I think most skills we learn have application beyond the context we learn them in. Concepts learned to master one skill are often transferable across other disciplines and scenarios. Being aware of this allows us to multiply the impact of what we learn by applying it broadly beyond the context it was learned in.
The next time you learn something new, think about how you can apply the concepts beyond the context in which it was learned. You’ll start to see possibilities and solutions where they didn’t exist before.
On New Year’s Day, my wife and I spent some time discussing the events and activities we’d like to do in 2020. At one point as we were listing off places we wanted to go and things we wanted to do, my wife said, “We need to get these on the calendar.” She was exactly right! So that’s what we did.
It’s amazing to me how much we can miss out on (exciting things that we actually want to do) simply because we are not intentional about getting them scheduled and making them happen.

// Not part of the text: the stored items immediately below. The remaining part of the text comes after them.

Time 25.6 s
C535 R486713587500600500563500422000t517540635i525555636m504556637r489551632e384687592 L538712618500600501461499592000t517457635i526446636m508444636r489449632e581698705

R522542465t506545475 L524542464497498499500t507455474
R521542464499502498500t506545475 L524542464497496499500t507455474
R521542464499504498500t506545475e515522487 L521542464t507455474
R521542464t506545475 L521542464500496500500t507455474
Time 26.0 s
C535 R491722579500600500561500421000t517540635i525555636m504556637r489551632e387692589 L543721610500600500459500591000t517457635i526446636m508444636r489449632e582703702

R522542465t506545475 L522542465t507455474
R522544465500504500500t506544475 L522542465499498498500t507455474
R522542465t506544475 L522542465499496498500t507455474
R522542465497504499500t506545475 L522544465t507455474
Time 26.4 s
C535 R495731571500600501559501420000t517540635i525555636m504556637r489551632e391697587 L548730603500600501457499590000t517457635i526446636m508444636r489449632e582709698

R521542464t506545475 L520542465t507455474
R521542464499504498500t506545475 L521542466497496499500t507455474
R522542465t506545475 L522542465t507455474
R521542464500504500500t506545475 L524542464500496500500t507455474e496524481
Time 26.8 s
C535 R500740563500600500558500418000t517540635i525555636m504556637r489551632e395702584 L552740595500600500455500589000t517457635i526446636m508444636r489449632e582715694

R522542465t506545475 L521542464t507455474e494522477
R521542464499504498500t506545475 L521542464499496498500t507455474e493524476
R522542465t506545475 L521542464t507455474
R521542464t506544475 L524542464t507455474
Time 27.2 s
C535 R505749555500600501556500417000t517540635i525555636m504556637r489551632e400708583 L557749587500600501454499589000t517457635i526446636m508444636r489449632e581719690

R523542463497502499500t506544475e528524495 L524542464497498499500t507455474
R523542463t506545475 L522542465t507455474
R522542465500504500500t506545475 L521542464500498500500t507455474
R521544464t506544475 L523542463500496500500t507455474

Something changed when we wrote these things on the calendar. This simple act affirmed our commitment to them. By putting the event/activity on the calendar, we’ve said, “Yes, this is something we will do!”
So often our failure to commit the time to something is the major obstacle that keeps it from being realized. What is it that you’d like to do in 2020? Is there somewhere you’d like to go or something you’d like to accomplish? If so, I’d encourage you to get it scheduled before your calendar fills up.
Commit time to those things that are important for you to achieve in 2020. Otherwise you’ll get to December 31, 2020 and realize that your lack of being intentional has caused you to miss out on what otherwise might have been an spectacular year.
“The best way to succeed in life is to act on the advice you give others.” ~ Unknown
Have you ever observed a behavior in another person and found yourself either thinking, or actually telling them, how you feel they could have better-handled the situation? If so, here’s a news flash for you (and for me as well!): Unless someone asks you for your opinion, they aren’t interested in hearing your advice.
I don’t normally appreciate unsolicited advice from others, so why would I think someone else would be receptive to unsolicited advice from me?
My best option is to take my own advice and work on myself versus trying to fix others. Because ultimately, the only person I have control over… is me.